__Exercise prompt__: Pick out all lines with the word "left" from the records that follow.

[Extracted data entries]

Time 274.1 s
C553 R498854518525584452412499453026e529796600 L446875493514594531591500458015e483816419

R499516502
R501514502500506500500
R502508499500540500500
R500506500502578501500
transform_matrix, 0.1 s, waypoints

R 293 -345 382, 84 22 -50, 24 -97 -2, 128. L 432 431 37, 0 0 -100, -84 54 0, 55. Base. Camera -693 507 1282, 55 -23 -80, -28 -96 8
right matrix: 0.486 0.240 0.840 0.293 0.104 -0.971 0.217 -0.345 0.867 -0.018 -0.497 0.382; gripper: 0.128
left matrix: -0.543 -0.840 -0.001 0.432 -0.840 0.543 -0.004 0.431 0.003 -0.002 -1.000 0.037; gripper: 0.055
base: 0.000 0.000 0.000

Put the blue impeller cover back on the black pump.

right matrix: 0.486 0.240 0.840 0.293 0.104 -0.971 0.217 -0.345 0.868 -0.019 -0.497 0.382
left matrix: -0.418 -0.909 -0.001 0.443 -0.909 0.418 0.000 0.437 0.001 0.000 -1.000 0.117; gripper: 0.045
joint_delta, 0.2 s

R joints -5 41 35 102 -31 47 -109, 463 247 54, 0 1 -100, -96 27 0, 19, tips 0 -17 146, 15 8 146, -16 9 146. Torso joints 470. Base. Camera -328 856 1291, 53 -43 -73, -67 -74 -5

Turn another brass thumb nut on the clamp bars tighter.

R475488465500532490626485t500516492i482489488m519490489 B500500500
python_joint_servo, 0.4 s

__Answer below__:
left matrix: -0.543 -0.840 -0.001 0.432 -0.840 0.543 -0.004 0.431 0.003 -0.002 -1.000 0.037; gripper: 0.055
left matrix: -0.418 -0.909 -0.001 0.443 -0.909 0.418 0.000 0.437 0.001 0.000 -1.000 0.117; gripper: 0.045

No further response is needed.